While Trump is pushing policies through executive orders, their effectiveness may also face some procedural impacts. For example, on January 20, Trump signed an executive order that effectively repealed the 14th Amendment's birthright citizenship, but this move was subsequently blocked by a federal judge on the grounds of being "blatantly unconstitutional".
SEC Officially Withdraws Crypto Accounting Policy SAB 121
Alongside the White House's executive order, the SEC is also working to reverse its previous crypto regulatory approach.
On January 24, the SEC issued a new Staff Accounting Bulletin, announcing the withdrawal of the controversial SAB 121. "The staff reminds entities that they continue to be subject to existing disclosure requirements to inform investors about the entity's obligations with respect to crypto assets held for others," the bulletin stated.
SAB 121 required banks and other public companies to record their clients' crypto assets on their own balance sheets. SAB 122 "withdraws the previous interpretive guidance" and instead directs companies to follow the rules of the Financial Accounting Standards Board (FASB) or the relevant provisions of International Accounting Standards.
Since its introduction in March 2022, SAB 121 has been highly controversial, with the support of former SEC Chair Gary Gensler, who said the rule would protect investors in bankruptcy events. "We've actually found in bankruptcy courts time and time again that bankruptcy courts have ruled that crypto assets are not bankruptcy remote assets," he said in an interview with Reuters in 2023.
Issued in late March 2022, SAB 121 aimed to better protect investors by detailing how companies should account for their crypto custody services.

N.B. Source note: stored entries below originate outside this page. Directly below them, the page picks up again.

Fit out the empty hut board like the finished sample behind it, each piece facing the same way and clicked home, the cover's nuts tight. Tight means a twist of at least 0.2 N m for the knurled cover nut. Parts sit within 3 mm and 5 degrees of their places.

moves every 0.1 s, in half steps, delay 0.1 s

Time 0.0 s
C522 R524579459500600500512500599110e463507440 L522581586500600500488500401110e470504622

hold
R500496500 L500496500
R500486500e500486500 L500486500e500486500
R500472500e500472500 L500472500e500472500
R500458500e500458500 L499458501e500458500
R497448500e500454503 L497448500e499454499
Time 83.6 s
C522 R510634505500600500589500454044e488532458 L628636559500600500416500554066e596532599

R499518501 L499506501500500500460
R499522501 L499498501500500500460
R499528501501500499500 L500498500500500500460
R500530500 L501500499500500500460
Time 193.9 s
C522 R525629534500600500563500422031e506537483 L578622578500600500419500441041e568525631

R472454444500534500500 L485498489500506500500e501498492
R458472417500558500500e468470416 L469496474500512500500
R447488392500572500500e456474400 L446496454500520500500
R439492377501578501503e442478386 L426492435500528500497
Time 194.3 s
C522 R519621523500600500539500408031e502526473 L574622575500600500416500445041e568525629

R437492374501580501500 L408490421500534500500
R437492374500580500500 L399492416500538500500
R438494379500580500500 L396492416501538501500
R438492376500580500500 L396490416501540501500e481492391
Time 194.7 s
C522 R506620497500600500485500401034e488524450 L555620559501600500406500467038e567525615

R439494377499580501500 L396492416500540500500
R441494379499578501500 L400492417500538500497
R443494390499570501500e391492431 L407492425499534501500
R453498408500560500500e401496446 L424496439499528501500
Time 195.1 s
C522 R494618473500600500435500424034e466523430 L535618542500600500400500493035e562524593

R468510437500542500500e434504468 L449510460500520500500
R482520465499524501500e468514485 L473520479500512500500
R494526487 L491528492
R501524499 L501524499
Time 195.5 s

Due to the unique risks of crypto assets, staff believed companies should record a liability and corresponding asset on their balance sheets at fair value.
In simple terms, if a bank held $1 billion worth of Bitcoin for clients, they would have to hold $1 billion in cash to offset that "liability" on their balance sheet. The crypto industry widely feared this could prevent banks from custodying digital assets, effectively excluding them from the crypto market.
Last year, SAB 121 became the subject of a Congressional Review Act resolution, which passed Congress but was vetoed by then-President Biden. Now, the SEC's withdrawal of SAB 121 marks a significant change in crypto industry regulation.
With Trump's signing of the crypto executive order and the SEC's announcement to withdraw SAB 121, the U.S. crypto regulatory landscape has reached a milestone. These actions bring more regulatory clarity to the industry and generate new expectations for the future. The transformation still requires time, and it remains to be seen whether the Trump administration can truly deliver on its promises and further advance the digital asset reserve plan.